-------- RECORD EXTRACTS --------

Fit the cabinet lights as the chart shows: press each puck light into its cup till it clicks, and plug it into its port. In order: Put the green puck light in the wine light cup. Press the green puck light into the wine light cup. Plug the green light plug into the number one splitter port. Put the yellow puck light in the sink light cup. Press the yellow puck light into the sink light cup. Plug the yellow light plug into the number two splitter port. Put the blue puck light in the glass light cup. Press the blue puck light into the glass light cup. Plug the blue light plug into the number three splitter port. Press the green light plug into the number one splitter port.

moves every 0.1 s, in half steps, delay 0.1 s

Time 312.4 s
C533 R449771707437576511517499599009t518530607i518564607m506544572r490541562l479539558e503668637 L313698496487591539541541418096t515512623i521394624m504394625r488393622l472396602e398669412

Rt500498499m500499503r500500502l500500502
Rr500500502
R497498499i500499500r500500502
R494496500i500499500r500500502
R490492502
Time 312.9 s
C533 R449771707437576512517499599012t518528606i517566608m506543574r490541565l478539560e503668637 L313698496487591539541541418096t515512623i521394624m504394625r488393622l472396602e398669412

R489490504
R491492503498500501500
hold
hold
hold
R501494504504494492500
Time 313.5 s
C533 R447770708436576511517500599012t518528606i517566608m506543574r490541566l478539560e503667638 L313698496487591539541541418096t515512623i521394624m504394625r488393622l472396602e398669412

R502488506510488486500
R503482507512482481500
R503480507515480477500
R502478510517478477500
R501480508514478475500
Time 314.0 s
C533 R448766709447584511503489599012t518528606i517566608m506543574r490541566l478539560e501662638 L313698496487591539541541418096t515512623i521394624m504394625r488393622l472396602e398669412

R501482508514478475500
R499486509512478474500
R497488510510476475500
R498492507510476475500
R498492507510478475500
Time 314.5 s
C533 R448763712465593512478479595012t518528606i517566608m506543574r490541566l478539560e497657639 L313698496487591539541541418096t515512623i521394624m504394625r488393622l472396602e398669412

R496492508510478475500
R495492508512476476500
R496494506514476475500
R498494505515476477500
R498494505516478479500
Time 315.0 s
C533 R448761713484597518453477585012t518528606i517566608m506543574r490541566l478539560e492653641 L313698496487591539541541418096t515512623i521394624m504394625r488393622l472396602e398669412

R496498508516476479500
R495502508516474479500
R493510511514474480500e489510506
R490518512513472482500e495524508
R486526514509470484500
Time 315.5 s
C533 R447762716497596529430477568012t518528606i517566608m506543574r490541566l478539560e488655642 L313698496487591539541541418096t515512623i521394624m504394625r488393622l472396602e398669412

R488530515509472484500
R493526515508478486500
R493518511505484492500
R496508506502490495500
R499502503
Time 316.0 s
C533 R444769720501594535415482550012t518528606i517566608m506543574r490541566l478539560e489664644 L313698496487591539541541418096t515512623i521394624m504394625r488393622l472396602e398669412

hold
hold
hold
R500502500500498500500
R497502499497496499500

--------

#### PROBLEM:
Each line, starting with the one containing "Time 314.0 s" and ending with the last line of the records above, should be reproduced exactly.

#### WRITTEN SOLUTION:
Time 314.0 s
C533 R448766709447584511503489599012t518528606i517566608m506543574r490541566l478539560e501662638 L313698496487591539541541418096t515512623i521394624m504394625r488393622l472396602e398669412

R501482508514478475500
R499486509512478474500
R497488510510476475500
R498492507510476475500
R498492507510478475500
Time 314.5 s
C533 R448763712465593512478479595012t518528606i517566608m506543574r490541566l478539560e497657639 L313698496487591539541541418096t515512623i521394624m504394625r488393622l472396602e398669412

R496492508510478475500
R495492508512476476500
R496494506514476475500
R498494505515476477500
R498494505516478479500
Time 315.0 s
C533 R448761713484597518453477585012t518528606i517566608m506543574r490541566l478539560e492653641 L313698496487591539541541418096t515512623i521394624m504394625r488393622l472396602e398669412

R496498508516476479500
R495502508516474479500
R493510511514474480500e489510506
R490518512513472482500e495524508
R486526514509470484500
Time 315.5 s
C533 R447762716497596529430477568012t518528606i517566608m506543574r490541566l478539560e488655642 L313698496487591539541541418096t515512623i521394624m504394625r488393622l472396602e398669412

R488530515509472484500
R493526515508478486500
R493518511505484492500
R496508506502490495500
R499502503
Time 316.0 s
C533 R444769720501594535415482550012t518528606i517566608m506543574r490541566l478539560e489664644 L313698496487591539541541418096t515512623i521394624m504394625r488393622l472396602e398669412

hold
hold
hold
R500502500500498500500
R497502499497496499500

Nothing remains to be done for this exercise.